1. ## collision

if boat x has position 2 i 7 j and velocity 4 i 5 j and boat y has position 6 i 9 j and velocity 3 i 4 j prove they are on a collision course .

im trying to do this by finding there relative positions and velocities. im trying to make use of if they are on a collision course their velocities in the direction perpendicular to them in the j direction must be equal

2. ## Re: collision

if boat x has position 2 i 7 j and velocity 4 i 5 j and boat y has position 6 i 9 j and velocity 3 i 4 j prove they are on a collision course .
do all the positions and velocities have strictly positive components? (I don't see any + or - signs)

3. ## Re: collision

Originally Posted by markosheehan
if boat x has position 2 i 7 j and velocity 4 i 5 j and boat y has position 6 i 9 j and velocity 3 i 4 j prove they are on a collision course .
So at any time, t, boat x has position vector <2, 7>+ t<4, 5>= <2+ 4t, 7+ 5t>.
And boat y has position vector <6, 9>+ t<3, 4>= <6+ 3t, 9+ 4t>. Is there any time, t, such that those two positions are the same? That is, is there one value of t such that 2+ 4t= 6+ 3t and 7+ 5t= 9+ 4t? It should be easy to solve the first equation for t, then substitute that value of t to check if it also satisfies the second equation.
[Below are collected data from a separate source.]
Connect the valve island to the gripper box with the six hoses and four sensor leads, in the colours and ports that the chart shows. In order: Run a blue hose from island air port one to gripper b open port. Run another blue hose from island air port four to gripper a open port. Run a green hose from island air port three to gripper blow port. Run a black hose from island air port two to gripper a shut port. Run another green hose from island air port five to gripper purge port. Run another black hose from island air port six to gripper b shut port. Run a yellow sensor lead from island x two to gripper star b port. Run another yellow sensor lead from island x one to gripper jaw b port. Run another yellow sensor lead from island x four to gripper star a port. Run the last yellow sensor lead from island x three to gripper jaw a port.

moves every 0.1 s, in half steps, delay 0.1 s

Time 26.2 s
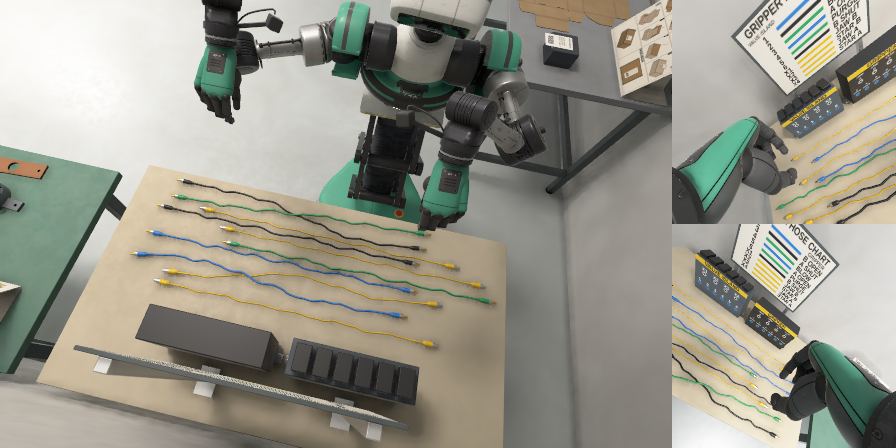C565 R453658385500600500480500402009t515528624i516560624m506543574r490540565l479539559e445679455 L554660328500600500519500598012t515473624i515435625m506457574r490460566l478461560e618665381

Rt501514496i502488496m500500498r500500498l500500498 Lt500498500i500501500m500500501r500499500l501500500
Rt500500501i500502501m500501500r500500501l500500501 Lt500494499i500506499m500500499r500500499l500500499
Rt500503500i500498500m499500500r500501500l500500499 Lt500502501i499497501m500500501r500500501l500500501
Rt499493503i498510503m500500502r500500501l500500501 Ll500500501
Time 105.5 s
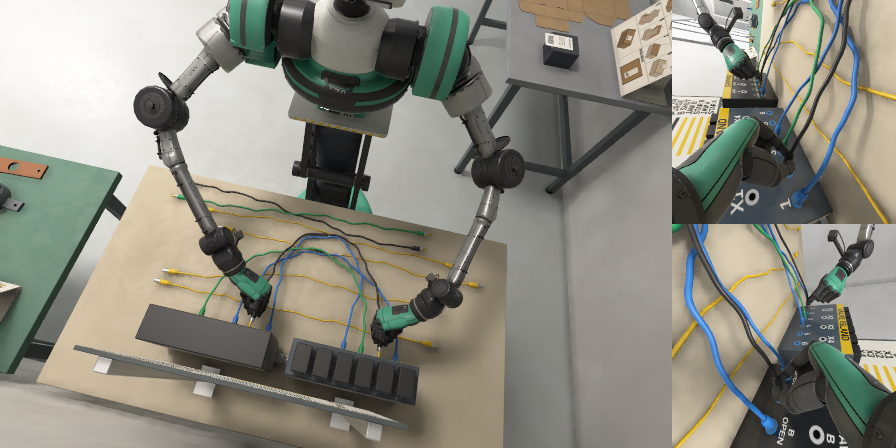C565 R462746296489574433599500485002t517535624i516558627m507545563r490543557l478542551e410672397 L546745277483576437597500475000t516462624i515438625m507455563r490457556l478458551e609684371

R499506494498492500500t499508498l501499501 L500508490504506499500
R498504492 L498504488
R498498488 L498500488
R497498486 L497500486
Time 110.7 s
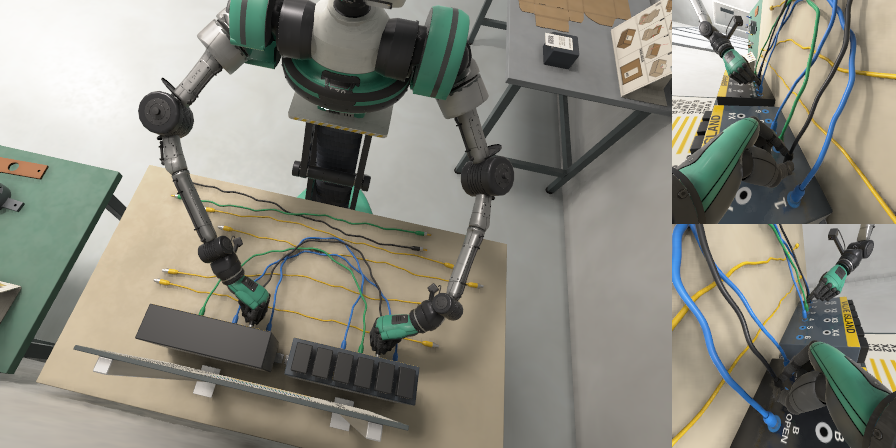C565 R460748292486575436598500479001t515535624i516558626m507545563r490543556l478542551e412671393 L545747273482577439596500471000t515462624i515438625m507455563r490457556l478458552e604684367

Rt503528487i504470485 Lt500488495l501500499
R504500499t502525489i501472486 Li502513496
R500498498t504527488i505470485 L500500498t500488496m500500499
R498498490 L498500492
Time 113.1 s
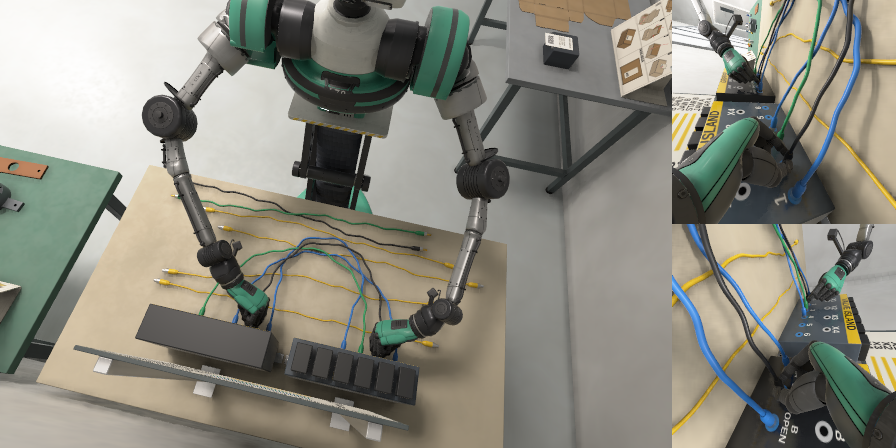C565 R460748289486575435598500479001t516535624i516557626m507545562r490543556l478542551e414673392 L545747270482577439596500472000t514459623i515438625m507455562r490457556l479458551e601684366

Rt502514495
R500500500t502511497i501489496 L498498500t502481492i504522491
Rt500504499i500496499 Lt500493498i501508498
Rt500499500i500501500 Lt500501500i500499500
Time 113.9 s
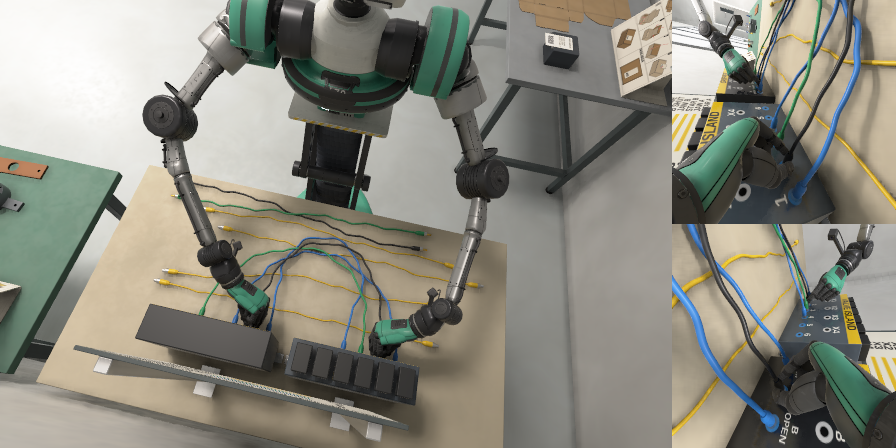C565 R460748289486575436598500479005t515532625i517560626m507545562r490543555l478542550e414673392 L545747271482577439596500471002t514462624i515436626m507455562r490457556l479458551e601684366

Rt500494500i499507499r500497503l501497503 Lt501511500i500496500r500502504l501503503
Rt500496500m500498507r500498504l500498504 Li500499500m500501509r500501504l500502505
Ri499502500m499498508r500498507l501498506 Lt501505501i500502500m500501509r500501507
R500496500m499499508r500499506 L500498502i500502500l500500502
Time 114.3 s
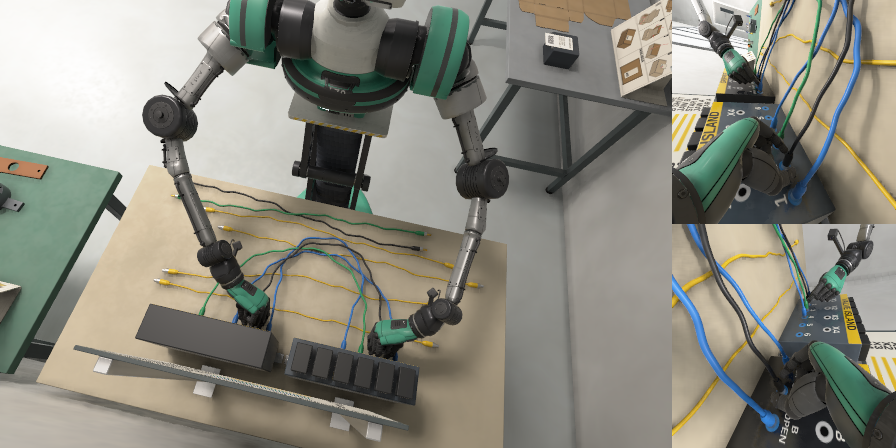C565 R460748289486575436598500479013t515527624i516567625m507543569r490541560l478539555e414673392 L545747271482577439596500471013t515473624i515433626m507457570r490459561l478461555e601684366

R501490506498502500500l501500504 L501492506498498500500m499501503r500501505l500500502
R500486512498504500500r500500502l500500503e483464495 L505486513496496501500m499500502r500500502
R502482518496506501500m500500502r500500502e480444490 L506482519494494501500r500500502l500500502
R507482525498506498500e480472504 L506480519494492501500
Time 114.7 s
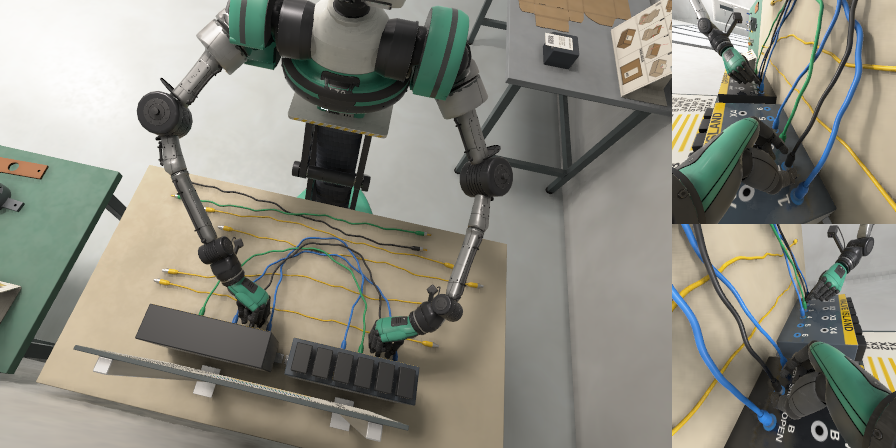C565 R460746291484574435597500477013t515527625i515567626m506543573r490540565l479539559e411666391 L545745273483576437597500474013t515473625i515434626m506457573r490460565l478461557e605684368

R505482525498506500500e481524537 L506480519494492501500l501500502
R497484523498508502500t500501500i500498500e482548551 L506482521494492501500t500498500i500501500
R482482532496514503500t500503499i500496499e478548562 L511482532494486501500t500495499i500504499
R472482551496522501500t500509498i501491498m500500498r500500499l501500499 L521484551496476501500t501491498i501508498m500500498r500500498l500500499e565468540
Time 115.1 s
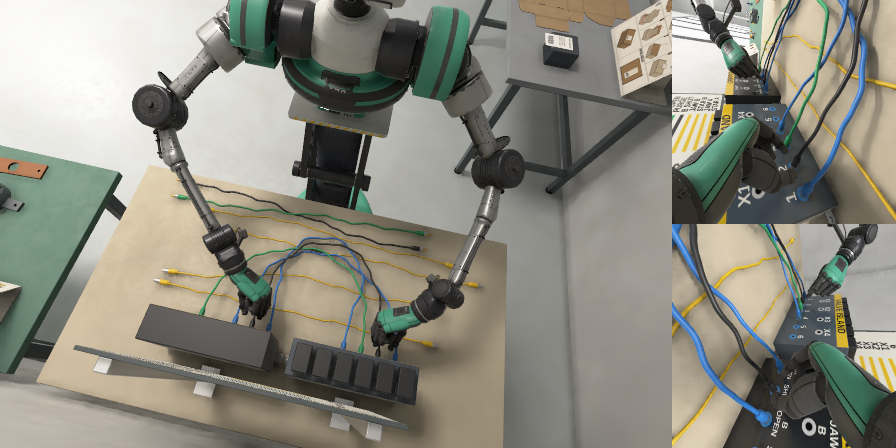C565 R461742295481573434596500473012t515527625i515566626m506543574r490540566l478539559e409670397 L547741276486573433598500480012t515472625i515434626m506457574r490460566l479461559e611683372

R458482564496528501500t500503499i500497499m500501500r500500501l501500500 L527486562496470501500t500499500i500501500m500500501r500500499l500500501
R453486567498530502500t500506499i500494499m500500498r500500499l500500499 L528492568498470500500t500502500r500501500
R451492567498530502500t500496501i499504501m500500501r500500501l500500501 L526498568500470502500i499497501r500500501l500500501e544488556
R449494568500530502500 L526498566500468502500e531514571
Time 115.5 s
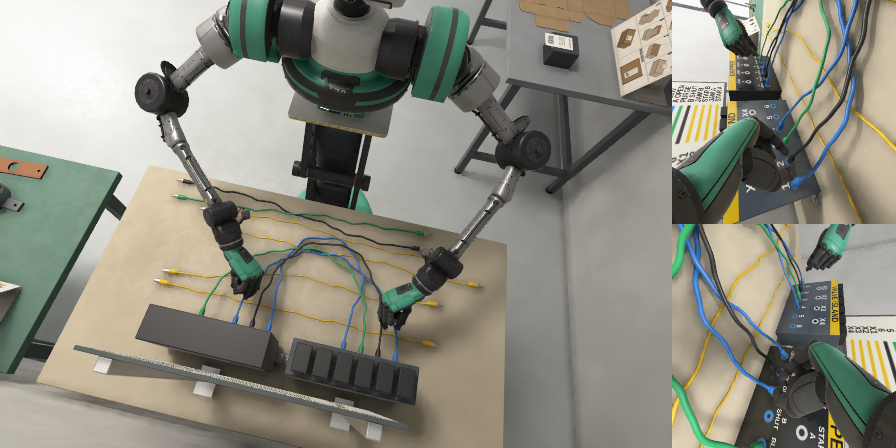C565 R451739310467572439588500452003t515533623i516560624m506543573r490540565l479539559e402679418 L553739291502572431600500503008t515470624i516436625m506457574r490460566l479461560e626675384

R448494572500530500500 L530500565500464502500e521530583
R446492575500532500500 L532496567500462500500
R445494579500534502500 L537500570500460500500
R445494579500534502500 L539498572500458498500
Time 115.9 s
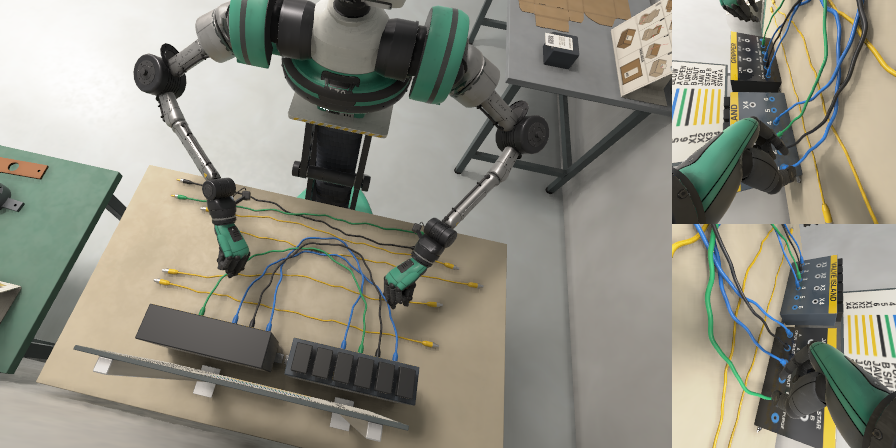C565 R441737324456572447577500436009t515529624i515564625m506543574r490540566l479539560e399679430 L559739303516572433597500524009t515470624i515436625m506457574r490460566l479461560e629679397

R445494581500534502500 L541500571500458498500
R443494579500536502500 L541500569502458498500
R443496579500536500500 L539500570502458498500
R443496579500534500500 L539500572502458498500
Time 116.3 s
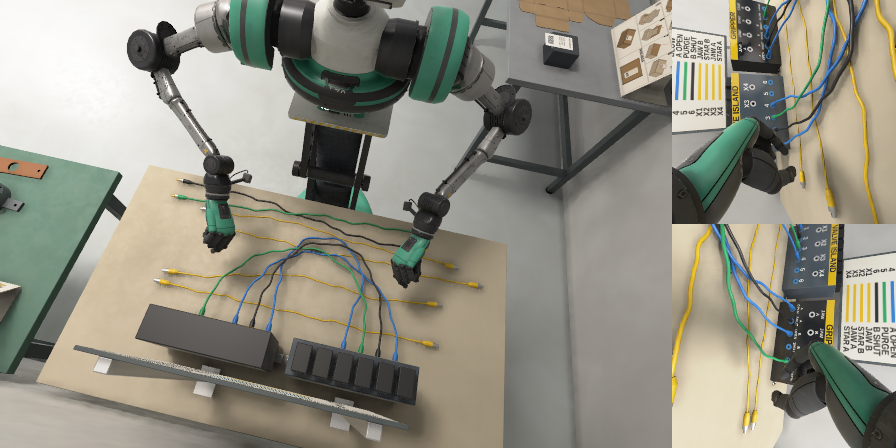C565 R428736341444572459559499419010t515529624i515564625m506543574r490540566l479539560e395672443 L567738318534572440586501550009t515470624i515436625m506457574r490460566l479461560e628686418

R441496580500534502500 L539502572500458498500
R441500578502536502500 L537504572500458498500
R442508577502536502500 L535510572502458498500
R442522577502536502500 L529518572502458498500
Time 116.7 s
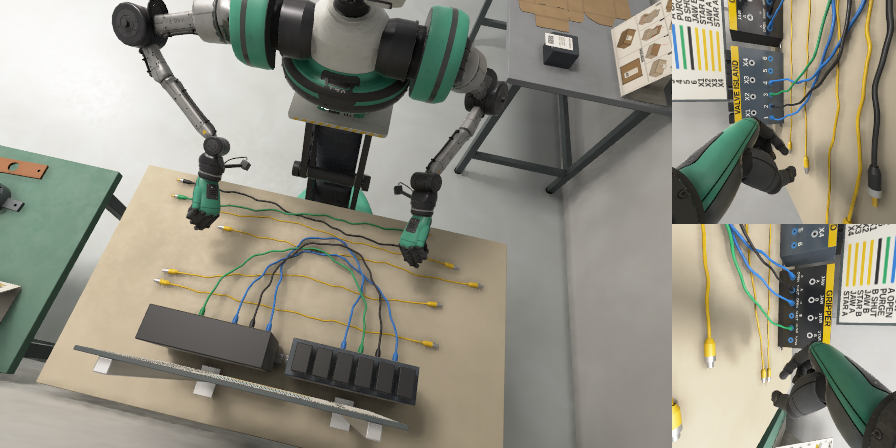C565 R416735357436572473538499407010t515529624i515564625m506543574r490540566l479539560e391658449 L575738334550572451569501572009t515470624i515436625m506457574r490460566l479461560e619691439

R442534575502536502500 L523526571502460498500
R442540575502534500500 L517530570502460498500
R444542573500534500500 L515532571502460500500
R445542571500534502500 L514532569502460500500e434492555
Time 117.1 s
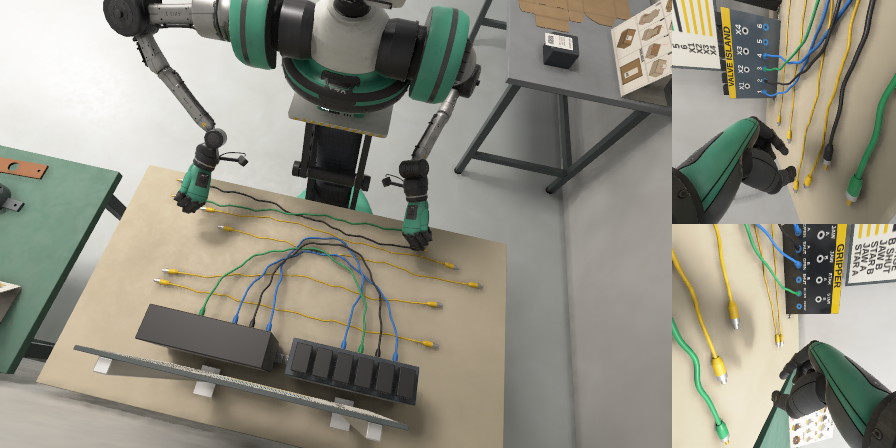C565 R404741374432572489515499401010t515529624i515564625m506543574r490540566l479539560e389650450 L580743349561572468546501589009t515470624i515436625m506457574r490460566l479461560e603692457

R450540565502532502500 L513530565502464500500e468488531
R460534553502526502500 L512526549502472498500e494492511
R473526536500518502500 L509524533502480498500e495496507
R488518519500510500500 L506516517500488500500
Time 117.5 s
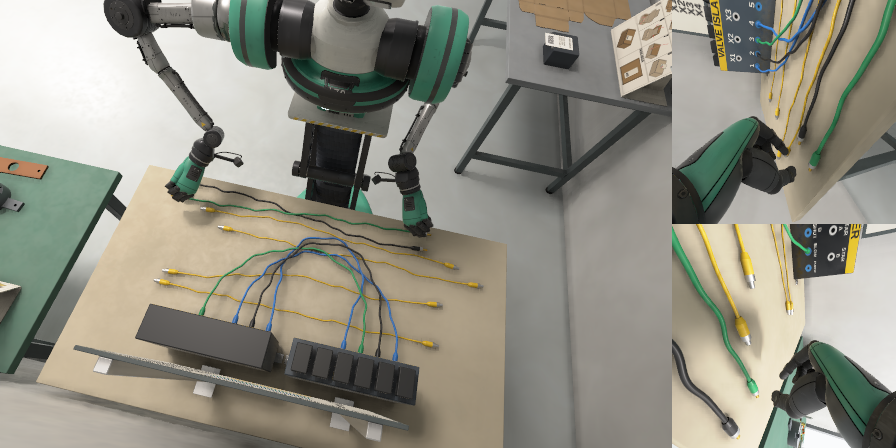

im trying to do this by finding there relative positions and velocities. im trying to make use of if they are on a collision course their velocities in the direction perpendicular to them in the j direction must be equal
In "their velocities in the direction perpendicular to them", what does "them" refer to?

4. ## Re: collision

Sorry ye all their velocities and displacements are positive. Ye I know how to solve for the time when they collide but is there a way just to prove they will collide

5. ## Re: collision

Originally Posted by markosheehan
Sorry ye all their velocities and displacements are positive. Ye I know how to solve for the time when they collide but is there a way just to prove they will collide
not really. The courses could cross without collision. You have to ensure that the positional intersection of the courses occurs at the same time for a collision to occur so one way or the other you're going to need that time.

6. ## Re: collision

Originally Posted by markosheehan
Sorry ye all their velocities and displacements are positive. Ye I know how to solve for the time when they collide but is there a way just to prove they will collide
You say "I know how to solve for the time when they collide". So do that! If there is such a time then they will collide!